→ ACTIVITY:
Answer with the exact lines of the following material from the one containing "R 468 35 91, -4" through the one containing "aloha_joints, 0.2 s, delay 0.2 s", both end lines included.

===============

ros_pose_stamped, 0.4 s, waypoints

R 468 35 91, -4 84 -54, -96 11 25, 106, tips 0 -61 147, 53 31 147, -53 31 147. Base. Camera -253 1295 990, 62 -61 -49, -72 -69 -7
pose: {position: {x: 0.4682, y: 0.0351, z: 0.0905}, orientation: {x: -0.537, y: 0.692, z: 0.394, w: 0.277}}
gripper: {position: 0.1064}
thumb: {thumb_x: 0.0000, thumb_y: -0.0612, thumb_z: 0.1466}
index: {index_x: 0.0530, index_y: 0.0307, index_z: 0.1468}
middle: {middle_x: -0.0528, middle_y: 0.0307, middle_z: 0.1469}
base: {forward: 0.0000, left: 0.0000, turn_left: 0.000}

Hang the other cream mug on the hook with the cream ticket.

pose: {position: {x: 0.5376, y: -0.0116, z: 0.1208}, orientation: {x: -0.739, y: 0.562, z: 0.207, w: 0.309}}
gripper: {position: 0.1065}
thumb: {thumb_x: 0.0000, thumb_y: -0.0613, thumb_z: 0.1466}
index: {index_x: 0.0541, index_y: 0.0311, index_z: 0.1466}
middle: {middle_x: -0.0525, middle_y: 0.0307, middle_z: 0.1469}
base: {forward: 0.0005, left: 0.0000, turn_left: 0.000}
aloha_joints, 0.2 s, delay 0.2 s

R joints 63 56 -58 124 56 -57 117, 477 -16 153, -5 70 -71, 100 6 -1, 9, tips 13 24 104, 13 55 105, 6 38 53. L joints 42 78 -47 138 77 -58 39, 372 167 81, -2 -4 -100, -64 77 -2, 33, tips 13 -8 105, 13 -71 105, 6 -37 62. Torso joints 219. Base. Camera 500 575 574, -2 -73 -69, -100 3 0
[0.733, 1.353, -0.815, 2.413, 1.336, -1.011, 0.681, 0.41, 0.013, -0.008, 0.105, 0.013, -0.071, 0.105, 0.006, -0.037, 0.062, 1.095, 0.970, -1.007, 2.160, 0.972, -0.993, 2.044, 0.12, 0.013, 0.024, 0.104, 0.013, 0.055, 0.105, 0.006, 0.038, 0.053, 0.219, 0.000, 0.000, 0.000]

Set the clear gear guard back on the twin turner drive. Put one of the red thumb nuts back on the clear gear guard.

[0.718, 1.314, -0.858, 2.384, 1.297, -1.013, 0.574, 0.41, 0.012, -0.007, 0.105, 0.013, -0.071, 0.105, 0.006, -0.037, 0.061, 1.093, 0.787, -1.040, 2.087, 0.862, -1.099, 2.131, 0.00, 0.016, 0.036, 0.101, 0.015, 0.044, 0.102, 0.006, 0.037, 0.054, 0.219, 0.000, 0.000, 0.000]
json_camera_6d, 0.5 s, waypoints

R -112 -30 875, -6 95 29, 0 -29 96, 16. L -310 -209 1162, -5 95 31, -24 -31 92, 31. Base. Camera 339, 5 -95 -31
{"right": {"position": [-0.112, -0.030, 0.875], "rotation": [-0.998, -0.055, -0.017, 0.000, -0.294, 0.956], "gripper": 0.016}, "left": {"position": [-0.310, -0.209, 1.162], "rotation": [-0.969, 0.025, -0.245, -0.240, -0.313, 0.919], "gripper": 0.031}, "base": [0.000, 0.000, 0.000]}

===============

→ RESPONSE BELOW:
R 468 35 91, -4 84 -54, -96 11 25, 106, tips 0 -61 147, 53 31 147, -53 31 147. Base. Camera -253 1295 990, 62 -61 -49, -72 -69 -7
pose: {position: {x: 0.4682, y: 0.0351, z: 0.0905}, orientation: {x: -0.537, y: 0.692, z: 0.394, w: 0.277}}
gripper: {position: 0.1064}
thumb: {thumb_x: 0.0000, thumb_y: -0.0612, thumb_z: 0.1466}
index: {index_x: 0.0530, index_y: 0.0307, index_z: 0.1468}
middle: {middle_x: -0.0528, middle_y: 0.0307, middle_z: 0.1469}
base: {forward: 0.0000, left: 0.0000, turn_left: 0.000}

Hang the other cream mug on the hook with the cream ticket.

pose: {position: {x: 0.5376, y: -0.0116, z: 0.1208}, orientation: {x: -0.739, y: 0.562, z: 0.207, w: 0.309}}
gripper: {position: 0.1065}
thumb: {thumb_x: 0.0000, thumb_y: -0.0613, thumb_z: 0.1466}
index: {index_x: 0.0541, index_y: 0.0311, index_z: 0.1466}
middle: {middle_x: -0.0525, middle_y: 0.0307, middle_z: 0.1469}
base: {forward: 0.0005, left: 0.0000, turn_left: 0.000}
aloha_joints, 0.2 s, delay 0.2 s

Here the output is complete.